Ешуа, бывало, охватывала непреодолимая, мучительная тревога, когда он представлял себя мужем Морты, видел себя с ней в постели, в той самой постели, где столько лет он чувствовал ровное, как у курицы, не омраченное вожделением, дыхание Хавы, да будет ей пухом земля, и где были без любви зачаты покойная Хана и свихнувшийся Семен. Казалось, разденется, ляжет рядом с Мортой и застынет, как бревно, не смея не то что прилепиться прикоснуться к ней, и она, обиженная его холодностью, столкнет его на пол, и будет он, Ешуа, лежать, неуклюжий, волосатый, в одной ермолке, стыдясь своей равнодушной наготы, и потерянно глядеть в темноту, как обленившийся кот, разучившийся ловить мышей и насыщающийся собственной ленью.
Может, от того, узнав о решении Морты, Ешуа поначалу не высказал особой радости Морта блаженная, одному Богу известно, что она выкинет завтра, а принялся осторожно, исподволь допытываться о причинах, толкнувших ее на такой неслыханный шаг, даже уговаривать не делать этого, мол, столько прожили так, и дальше так проживем, разве важна вывеска, важно какой товар.

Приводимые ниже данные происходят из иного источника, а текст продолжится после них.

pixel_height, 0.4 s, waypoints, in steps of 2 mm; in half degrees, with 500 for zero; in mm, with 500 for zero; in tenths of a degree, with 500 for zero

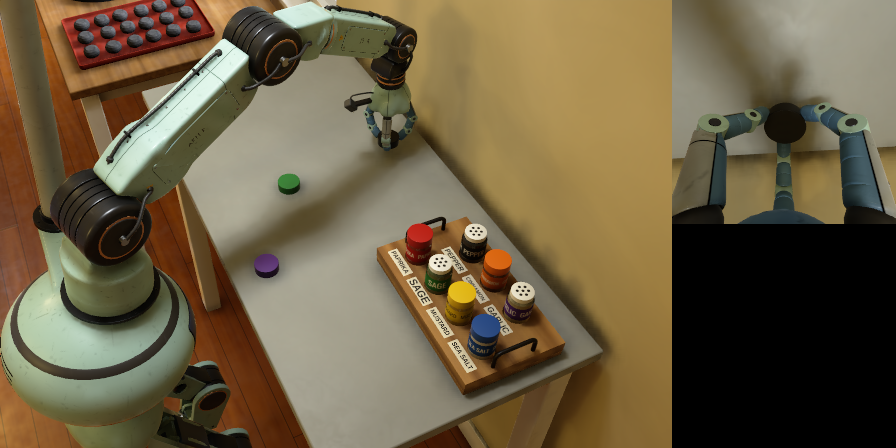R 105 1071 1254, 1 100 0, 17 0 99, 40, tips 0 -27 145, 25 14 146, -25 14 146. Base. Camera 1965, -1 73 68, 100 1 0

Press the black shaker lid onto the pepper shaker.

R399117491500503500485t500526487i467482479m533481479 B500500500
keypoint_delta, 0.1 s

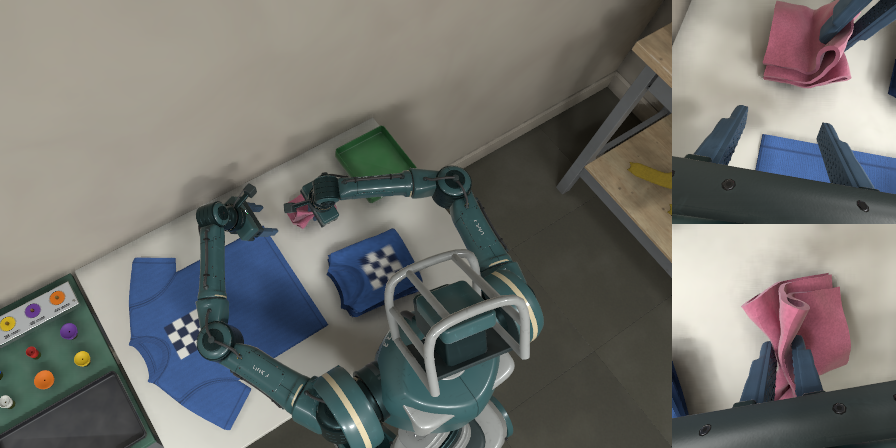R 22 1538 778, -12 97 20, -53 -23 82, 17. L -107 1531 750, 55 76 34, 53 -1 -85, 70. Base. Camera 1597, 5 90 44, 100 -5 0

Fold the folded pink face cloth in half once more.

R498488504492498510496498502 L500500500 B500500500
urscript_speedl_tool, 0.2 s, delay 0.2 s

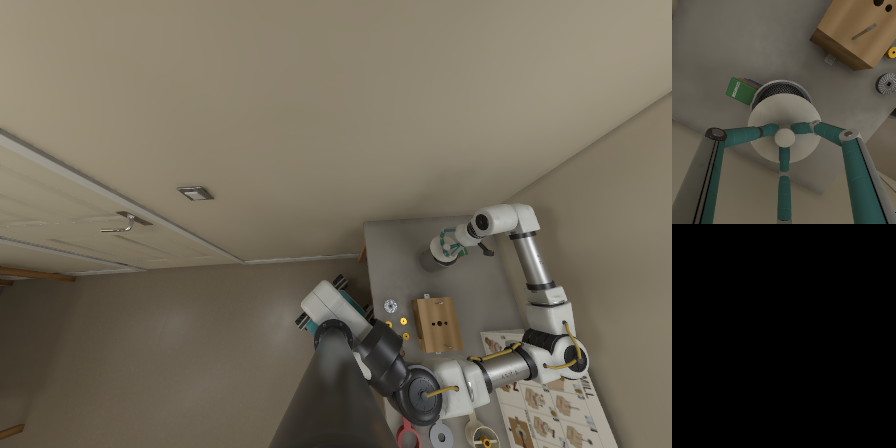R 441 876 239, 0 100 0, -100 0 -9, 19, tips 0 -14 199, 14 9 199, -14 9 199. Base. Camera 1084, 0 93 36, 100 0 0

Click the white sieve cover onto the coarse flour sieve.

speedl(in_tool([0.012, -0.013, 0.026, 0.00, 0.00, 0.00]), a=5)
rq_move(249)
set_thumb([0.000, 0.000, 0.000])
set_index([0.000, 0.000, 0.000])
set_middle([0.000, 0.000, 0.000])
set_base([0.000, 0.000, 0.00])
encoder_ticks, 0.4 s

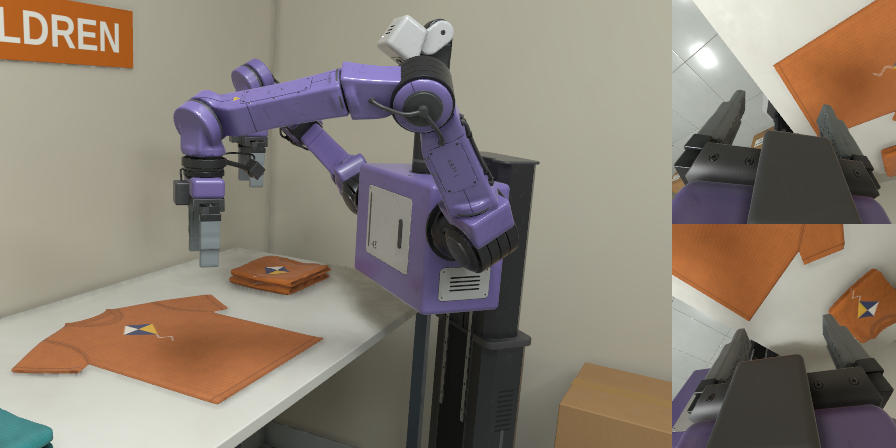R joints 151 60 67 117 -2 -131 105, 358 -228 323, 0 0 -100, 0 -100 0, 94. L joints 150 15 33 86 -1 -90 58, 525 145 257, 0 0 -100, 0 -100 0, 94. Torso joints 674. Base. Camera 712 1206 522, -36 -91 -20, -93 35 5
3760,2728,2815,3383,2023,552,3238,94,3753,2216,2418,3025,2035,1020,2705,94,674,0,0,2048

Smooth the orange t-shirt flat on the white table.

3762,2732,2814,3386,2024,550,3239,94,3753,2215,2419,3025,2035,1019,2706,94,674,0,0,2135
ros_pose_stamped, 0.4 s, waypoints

Морта слушала его, не перебивая, а он говорил, говорил, как заведенный, пытаясь скрыть свое тревожное изумление.
Тогда ты крестись, сказала она, измученная его увертками и уговорами.
Никогда, отрезал Ешуа.
Значит, мне можно, а ты никогда?
Лицо у нее побелело, брови сдвинулись, слились, губы омертвели, сузились в тонкую нитку. В такие минуты в ней просыпалась какая-то отупляющая суровость, что-то мстительное, почти звериное, сказывавшееся во всей ее плотной фигуре, недобром молчании и, и тогда Ешуа как бы оказывался в дремучей, без единой просеки, принеманской чаще, где безмолвные деревья таят смутную, рвущуюся наружу, угрозу.
Никогда! повторил он. Засмеют! Забросают камнями!

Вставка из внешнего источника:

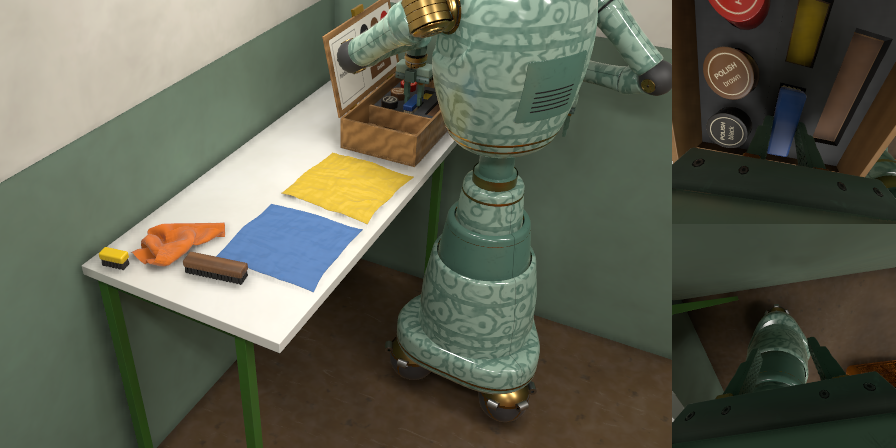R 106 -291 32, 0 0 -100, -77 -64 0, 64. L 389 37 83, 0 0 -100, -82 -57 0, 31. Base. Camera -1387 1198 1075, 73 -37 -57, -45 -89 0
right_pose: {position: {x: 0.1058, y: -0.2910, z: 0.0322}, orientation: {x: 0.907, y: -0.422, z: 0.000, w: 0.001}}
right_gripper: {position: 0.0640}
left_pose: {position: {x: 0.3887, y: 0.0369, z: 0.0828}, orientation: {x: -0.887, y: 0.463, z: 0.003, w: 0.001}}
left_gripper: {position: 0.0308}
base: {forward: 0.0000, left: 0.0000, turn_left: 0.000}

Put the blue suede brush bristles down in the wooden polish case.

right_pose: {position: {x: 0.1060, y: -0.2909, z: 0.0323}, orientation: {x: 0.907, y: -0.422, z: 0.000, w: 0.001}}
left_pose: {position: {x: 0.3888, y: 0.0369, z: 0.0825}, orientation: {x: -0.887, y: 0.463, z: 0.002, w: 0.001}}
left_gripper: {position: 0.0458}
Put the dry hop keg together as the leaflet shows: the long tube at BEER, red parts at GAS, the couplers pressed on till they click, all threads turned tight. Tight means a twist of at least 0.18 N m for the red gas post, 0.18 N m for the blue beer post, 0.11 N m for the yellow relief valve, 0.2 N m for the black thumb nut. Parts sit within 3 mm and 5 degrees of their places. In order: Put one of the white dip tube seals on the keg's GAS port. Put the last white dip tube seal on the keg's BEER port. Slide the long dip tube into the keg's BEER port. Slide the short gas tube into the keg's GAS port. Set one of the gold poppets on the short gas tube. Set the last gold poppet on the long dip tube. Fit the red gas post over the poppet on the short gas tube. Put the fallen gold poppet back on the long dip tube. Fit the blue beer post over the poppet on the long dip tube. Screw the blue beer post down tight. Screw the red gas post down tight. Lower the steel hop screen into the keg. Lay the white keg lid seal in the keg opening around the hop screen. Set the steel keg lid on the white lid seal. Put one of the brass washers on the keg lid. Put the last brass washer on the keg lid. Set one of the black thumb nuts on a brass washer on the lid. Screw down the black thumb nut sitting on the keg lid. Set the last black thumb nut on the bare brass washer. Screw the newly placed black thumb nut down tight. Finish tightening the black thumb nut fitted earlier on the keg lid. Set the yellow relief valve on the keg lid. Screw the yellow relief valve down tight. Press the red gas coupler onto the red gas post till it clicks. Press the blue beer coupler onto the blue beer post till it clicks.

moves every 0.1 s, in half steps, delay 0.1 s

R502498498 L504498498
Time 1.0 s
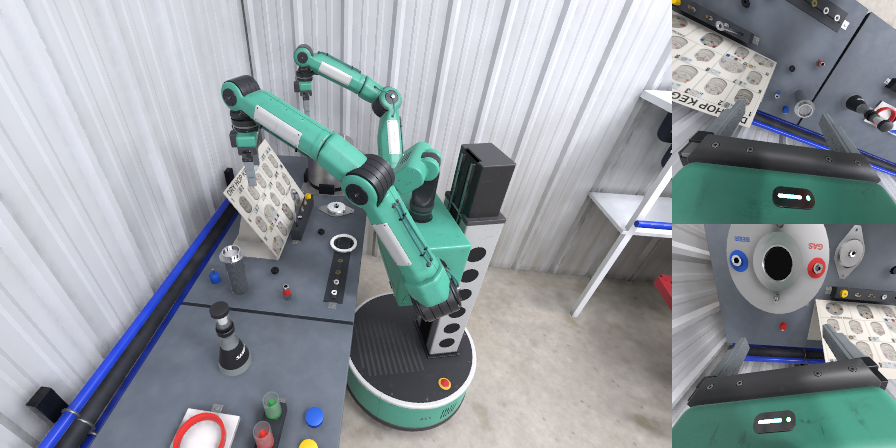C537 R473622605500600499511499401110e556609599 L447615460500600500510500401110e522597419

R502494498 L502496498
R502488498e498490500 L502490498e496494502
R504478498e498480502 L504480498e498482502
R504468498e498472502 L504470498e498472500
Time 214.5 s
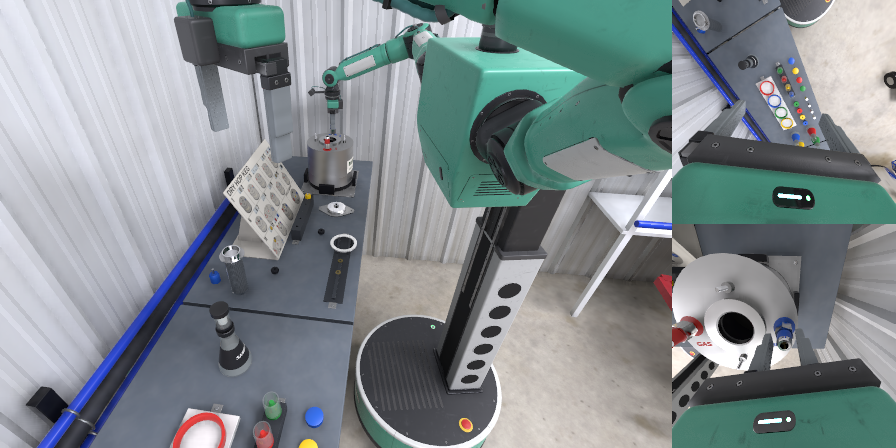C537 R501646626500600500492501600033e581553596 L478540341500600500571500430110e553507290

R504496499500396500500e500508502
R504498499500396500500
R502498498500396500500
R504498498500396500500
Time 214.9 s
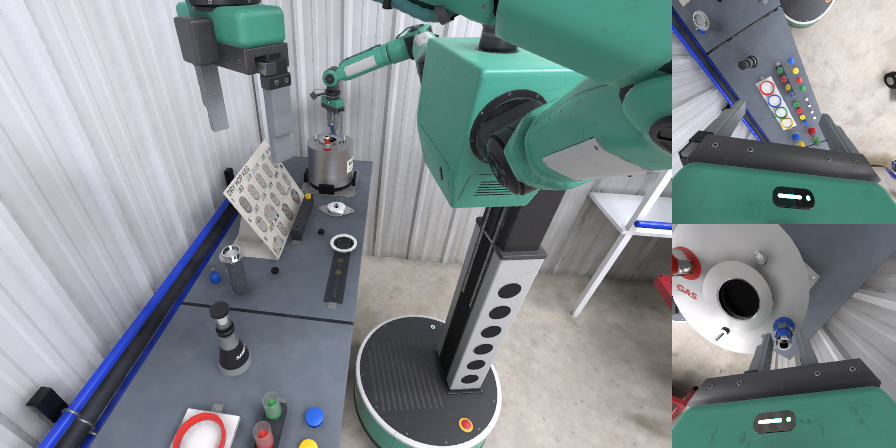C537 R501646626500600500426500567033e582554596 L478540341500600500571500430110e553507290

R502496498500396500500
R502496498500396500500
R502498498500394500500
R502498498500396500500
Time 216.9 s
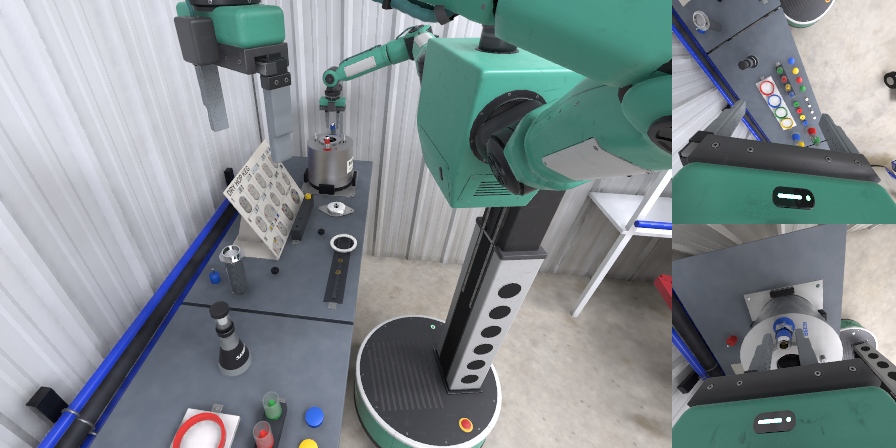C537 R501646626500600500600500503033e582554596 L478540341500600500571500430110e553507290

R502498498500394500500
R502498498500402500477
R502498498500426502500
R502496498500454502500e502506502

А меня, по-твоему, ромашками осыплют?
Что правда, то правда. Ромашками ее и впрямь не осыплют. И без того ей не сладко, свои от нее отвернулись, уже и в костел не пускают, ступай в синагогу, кричат, а чужие смотрят косо, улыбаются при встрече, но он-то, Ешуа, знает, чего стоят эти улыбки, тусклые, как свечные огарки.
Ты молодая, утешил он ее.
Гм, хмыкнула в ответ Морта.
Когда-то она и впрямь была молодая. Но прошла ее молодость, покоробилась, поблекла от трактирного дыма, задубела от стирки белья, от мытья полов, от латанья их штанов и лапсердаков будто новые не могут купить!
Грехи молодых не грехи, а добродетели, улещивал ее Ешуа.

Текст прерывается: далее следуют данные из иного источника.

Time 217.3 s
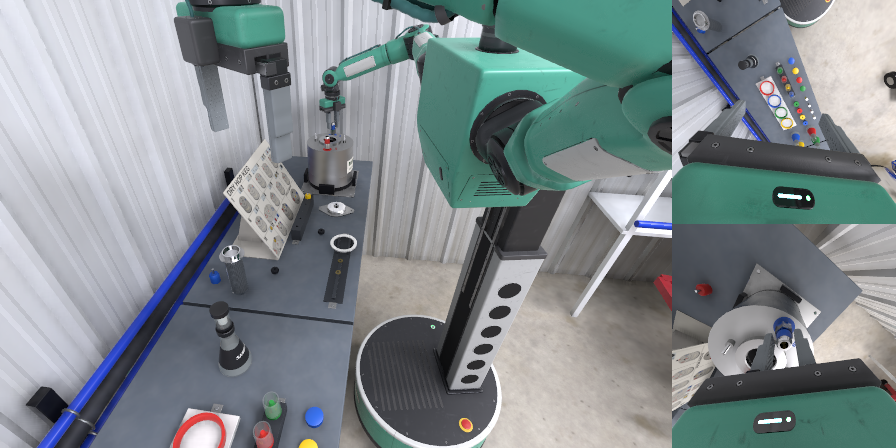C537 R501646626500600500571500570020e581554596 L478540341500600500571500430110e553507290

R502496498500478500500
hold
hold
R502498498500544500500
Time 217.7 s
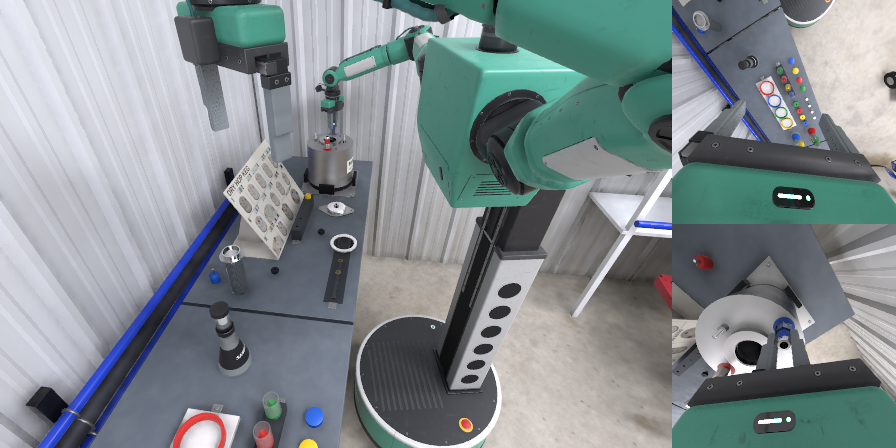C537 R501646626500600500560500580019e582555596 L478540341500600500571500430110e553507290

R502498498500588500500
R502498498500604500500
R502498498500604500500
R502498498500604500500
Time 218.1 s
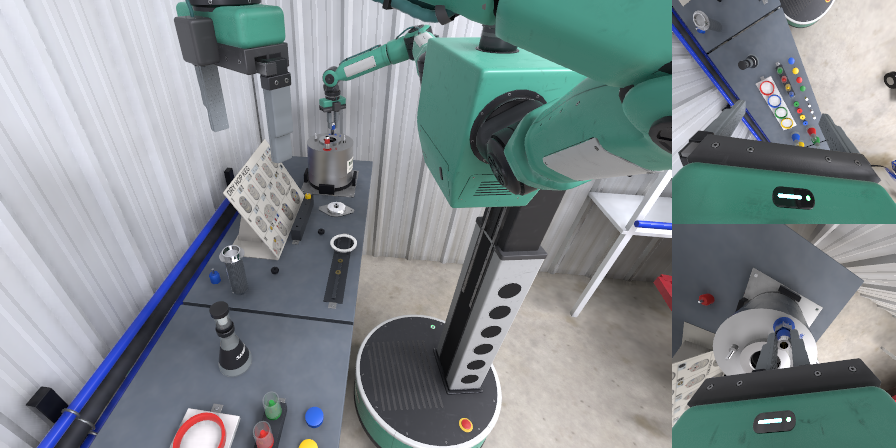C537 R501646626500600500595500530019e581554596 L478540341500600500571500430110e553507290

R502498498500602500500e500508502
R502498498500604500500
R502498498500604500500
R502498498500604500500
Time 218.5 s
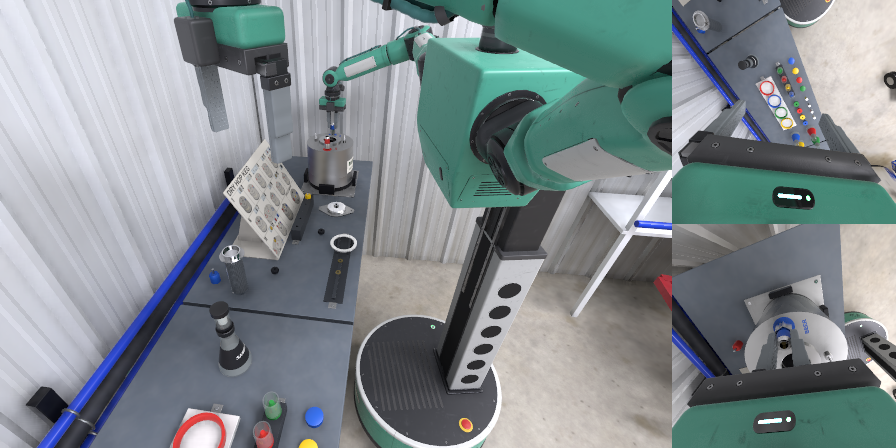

Теперь он уже боялся, что Морта передумает, откажется от своего намерения, пошлет их к черту, со свету сживет, если он не согласится креститься, но волнения его были напрасны.
Поехали, сказала однажды Морта.
Куда? опешил он.
А куда у вас в таких случаях едут? В синагогу?
К Ерухаму, пробормотал Ешуа.
А кто он такой? насторожилась она.
Мишкинский раввин.
Поехали Больше мочи нет. Для одних не христианка, для других не еврейка.
Ешуа заморгал глазами, на лбу вздулись вены, ноздри вдруг залепило пчелиным воском, он громко высморкался, раз, другой, и в этом судорожном сморкании, в этих жгутах, наполненных голубоватой, совсем не старческой кровью, перехвативших его лоб, Морта почувствовала и растерянность, и решимость.
Надоело!.. Запрягай! прошептала она и впервые в жизни обратилась к нему не как к хозяину, а как к мужу.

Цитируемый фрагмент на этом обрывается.